Codice Penale art. 207 - Revoca delle misure di sicurezza personali.

Donatella Perna

Revoca delle misure di sicurezza personali.

[I]. Le misure di sicurezza non possono essere revocate se le persone ad esse sottoposte non hanno cessato di essere socialmente pericolose [203; 679 c.p.p.].

[II]. La revoca non può essere ordinata se non è decorso un tempo corrispondente alla durata minima stabilita dalla legge per ciascuna misura di sicurezza 1.

 

[1] Ai sensi, ora, di quanto disposto dall'art. 1, comma 1-quaterd.l. 31 marzo 2014, n. 52, conv., con modif., in l. 30 maggio 2014, n. 81, sulla durata massima: « Le misure di sicurezza detentive provvisorie o definitive, compreso il ricovero nelle residenze per l'esecuzione delle misure di sicurezza, non possono durare oltre il tempo stabilito per la pena detentiva prevista per il reato commesso, avuto riguardo alla previsione edittale massima. Per la determinazione della pena a tali effetti si applica l'articolo 278 del codice di procedura penale. Per i delitti puniti con la pena dell'ergastolo non si applica la disposizione di cui al primo periodo ». Per la competenza del magistrato di sorveglianza a provvedere alla revoca anticipata, v. art. 69, comma 4 l. n. 354, cit. 

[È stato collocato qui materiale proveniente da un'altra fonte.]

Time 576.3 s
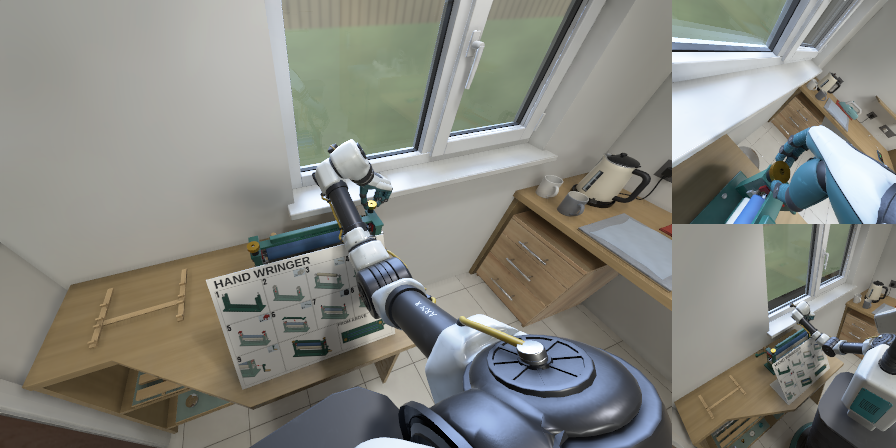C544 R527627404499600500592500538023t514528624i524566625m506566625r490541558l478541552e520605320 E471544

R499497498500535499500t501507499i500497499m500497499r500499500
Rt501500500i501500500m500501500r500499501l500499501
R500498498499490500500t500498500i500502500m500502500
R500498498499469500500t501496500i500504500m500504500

Seguiva un originario terzo comma abrogato dall'art. 89 l. 26 luglio 1975, n. 354; il testo era il seguente: «Anche prima che sia decorso il tempo corrispondente alla durata minima stabilita dalla legge, la misura di sicurezza applicata dal giudice può essere revocata con decreto del Ministro della giustizia». Precedentemente Corte cost. 23 aprile 1974, n. 110 aveva dichiarato l'illegittimità costituzionale di tale terzo comma, nella parte in cui attribuiva al Ministro di grazia e giustizia — anziché al giudice di sorveglianza — il potere di revocare le misure di sicurezza. La medesima Corte cost. n. 110 del 1974, cit., ha altresì dichiarato, ai sensi dell'art. 27 l. n. 87 del 1953, l' illegittimità costituzionale del presente secondo comma, in quanto non consente la revoca delle misure di sicurezza prima che sia decorso il tempo corrispondente alla durata minima stabilita dalla legge.

Inquadramento

Il legislatore, stabilendo nell'art. 207 che le misure di sicurezza non possono essere revocate se le persone ad esse sottoposte non hanno cessato di essere socialmente pericolose, ha indirettamente introdotto nel sistema il principio dell'applicazione a tempo indeterminato di esse (Manzini, Trattato, III, 247), il che trova giustificazione nel fatto che l'esecuzione della misura deve proseguire finché permane la pericolosità sociale del reo. Va comunque rilevato che ora, a seguito della introduzione dell'art. 1, comma 1-quater, d.l. 31 marzo 2014, n. 52, così come modificato dalla legge di conversione 30 maggio 2014, n. 81, tutte le misure di sicurezza detentive, siano esse applicate in via provvisoria o definitiva, non possono durare oltre il tempo stabilito per la pena detentiva massima prevista per il reato commesso, determinata a norma dell'art. 278 c.p.p., mentre nessun limite è previsto per i delitti puniti con la pena dell'ergastolo.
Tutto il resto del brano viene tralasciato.